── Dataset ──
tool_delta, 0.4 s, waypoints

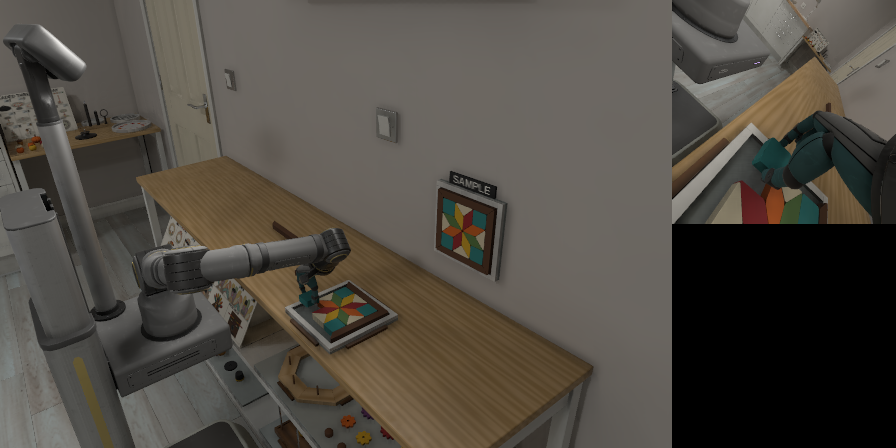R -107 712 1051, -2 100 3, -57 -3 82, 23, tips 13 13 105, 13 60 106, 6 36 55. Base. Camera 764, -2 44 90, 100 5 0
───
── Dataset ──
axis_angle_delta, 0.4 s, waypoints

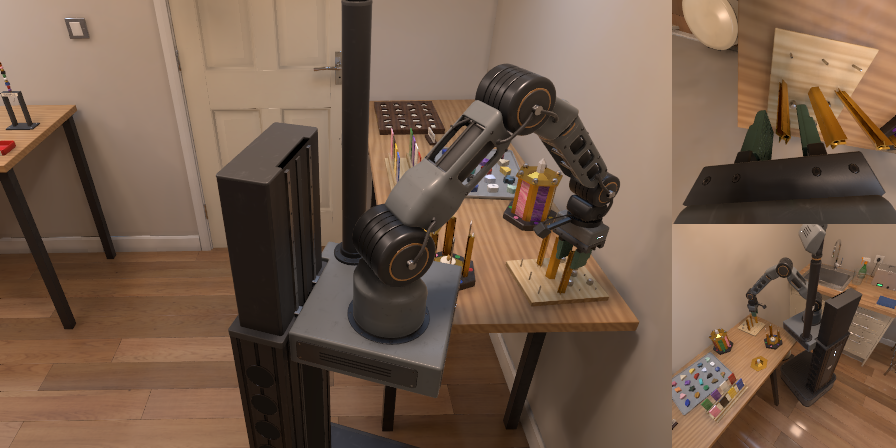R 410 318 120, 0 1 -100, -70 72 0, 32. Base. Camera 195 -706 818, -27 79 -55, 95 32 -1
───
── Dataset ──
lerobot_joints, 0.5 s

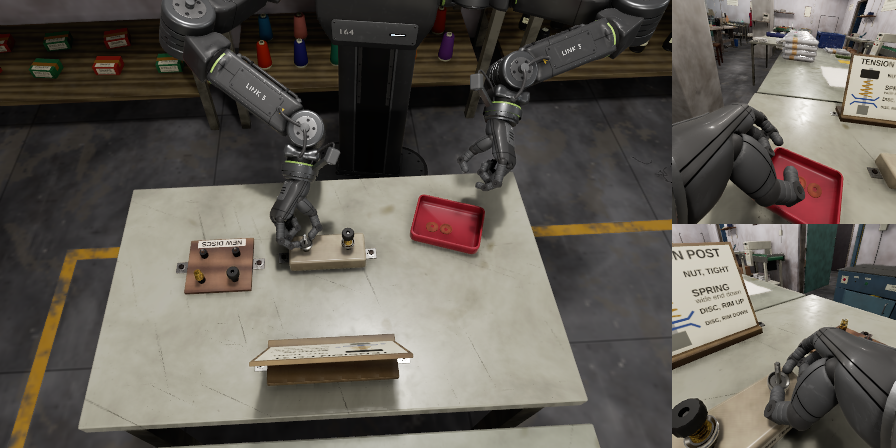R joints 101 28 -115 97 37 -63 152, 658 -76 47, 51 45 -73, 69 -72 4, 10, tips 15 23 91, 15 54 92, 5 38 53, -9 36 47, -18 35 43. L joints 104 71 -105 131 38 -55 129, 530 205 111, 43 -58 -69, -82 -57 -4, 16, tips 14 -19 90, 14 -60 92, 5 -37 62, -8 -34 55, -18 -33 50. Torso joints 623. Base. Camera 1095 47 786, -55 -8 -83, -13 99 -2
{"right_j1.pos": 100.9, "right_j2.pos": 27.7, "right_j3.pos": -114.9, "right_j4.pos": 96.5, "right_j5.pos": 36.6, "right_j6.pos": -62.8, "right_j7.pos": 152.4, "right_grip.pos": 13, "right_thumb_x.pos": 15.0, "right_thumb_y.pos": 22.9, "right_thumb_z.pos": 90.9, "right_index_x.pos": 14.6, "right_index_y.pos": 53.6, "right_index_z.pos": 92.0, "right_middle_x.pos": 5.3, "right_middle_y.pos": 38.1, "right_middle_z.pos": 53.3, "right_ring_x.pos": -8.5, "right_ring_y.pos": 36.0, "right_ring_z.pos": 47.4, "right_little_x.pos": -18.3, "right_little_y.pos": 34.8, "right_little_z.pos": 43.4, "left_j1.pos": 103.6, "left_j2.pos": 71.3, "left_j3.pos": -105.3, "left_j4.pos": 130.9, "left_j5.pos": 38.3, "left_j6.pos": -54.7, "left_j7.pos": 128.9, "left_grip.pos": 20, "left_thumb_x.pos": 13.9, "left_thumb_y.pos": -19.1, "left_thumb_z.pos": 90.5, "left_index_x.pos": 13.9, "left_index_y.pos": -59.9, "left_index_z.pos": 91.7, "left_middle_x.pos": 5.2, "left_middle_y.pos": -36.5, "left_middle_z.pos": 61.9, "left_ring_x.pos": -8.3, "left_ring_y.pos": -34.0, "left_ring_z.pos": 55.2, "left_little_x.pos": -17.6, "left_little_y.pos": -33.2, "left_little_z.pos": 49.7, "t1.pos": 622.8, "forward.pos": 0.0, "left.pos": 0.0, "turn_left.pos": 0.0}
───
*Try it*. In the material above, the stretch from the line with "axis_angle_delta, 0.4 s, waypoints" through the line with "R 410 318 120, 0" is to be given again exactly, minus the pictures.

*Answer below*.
axis_angle_delta, 0.4 s, waypoints

R 410 318 120, 0 1 -100, -70 72 0, 32. Base. Camera 195 -706 818, -27 79 -55, 95 32 -1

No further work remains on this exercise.